We incline to the latter opinion. Bacon was a man of contemplative and serious mind; conversant with the Scriptures and with religious truth; and accustomed, according to the style of that age, to the use of a sort of religious dialect. But there is nothing remaining of a probable date earlier than his degradation, that indicates deep religious feeling. If God wrought out His designs of mercy toward that great soul which He had endowed with such rare gifts, by humiliating providences, prostrating his pride, and bringing him into the dust, it is only what Eternity will reveal, as the course by which he has brought many other sons to glory. “ God, before his Son that bringeth mercy, sent his servant, the trumpeter of repentance, to level every high hill, to prepare the way before him, making it smooth and straight. Christ never comes before His way-maker hath laid even the heart with sorrow and repentance. Not only knowledge, but also every other gift which we call the gift of fortune, have power to puff up earth. Afflictions only level these mole-hills of pride, plough the heart, and make it fit for wisdom to sow her seed, and for grace to bring forth her increase. Happy is that man, therefore, that is thus wounded, to be cured; thus broken, to be made straight.")*

Especially towards the wise, mighty, and noble, who have been called,-men whose chief temptation and danger lay in their prosperity and self-confidence, it is probable this has been the common method of grace. It was needful to show that their prosperity was but a reed, and their confidence a dream, before they could be brought to God, as their only satisfying portion.

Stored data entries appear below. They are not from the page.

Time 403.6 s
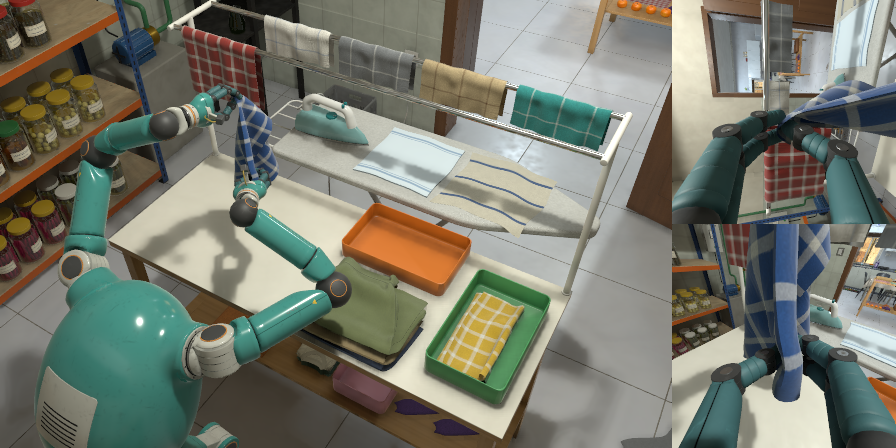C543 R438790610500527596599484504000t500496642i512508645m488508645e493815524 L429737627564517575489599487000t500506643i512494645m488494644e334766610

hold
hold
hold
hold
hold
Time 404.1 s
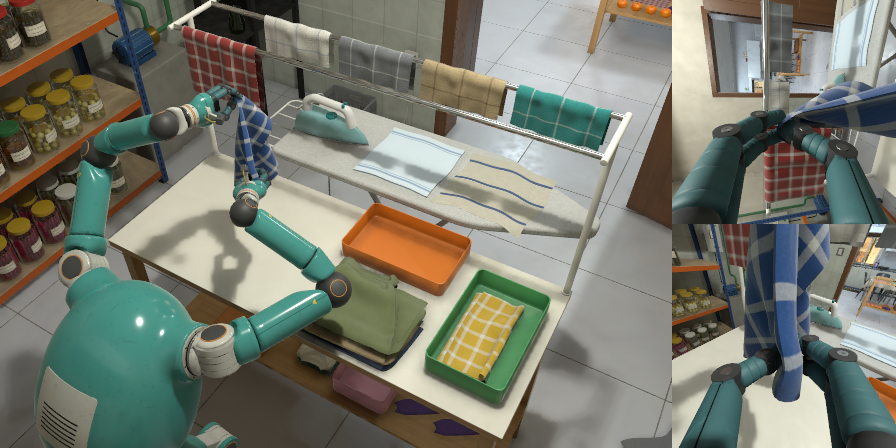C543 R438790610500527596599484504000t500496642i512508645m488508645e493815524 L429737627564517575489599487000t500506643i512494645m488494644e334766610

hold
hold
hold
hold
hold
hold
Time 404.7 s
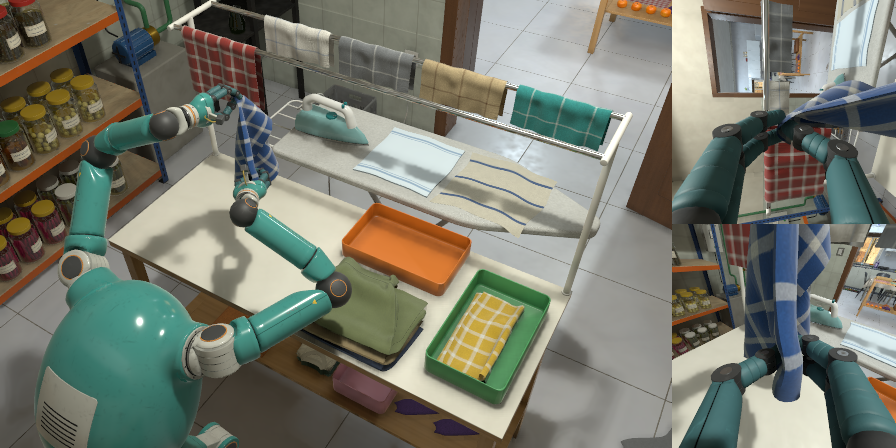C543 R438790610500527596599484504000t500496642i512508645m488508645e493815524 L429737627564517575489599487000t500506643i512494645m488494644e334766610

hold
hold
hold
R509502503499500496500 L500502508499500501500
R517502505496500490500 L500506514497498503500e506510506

Multitudes in Heaven, and on the way to Heaven, have blessed the kind severity that stripped them of their earthly comforts, and blasted their cherished hopes,

" That forced their conscience to a stand,

And brought their wand'ring souls to God.” The theological remains, so called, of Lord Bacon, mostly bear internal evidence of being the work of his last years. The excep. tions are the tracts on Church Controversies, and Pacification of the Church, which were offered to King James in the opening of his reign. Upon these we shall not remark, our object being to illustrate, not the opinions, but the character of the author. They breathe a spirit of moderation and charity, kindred to that of the best British reformers. The undervaluing of mere ceremonies, the tenderness toward those calling for reformation,” and towards churches under a different regimen, and the zeal for

* Bacon. An Expostulation to the Lord Chief Justice Coke.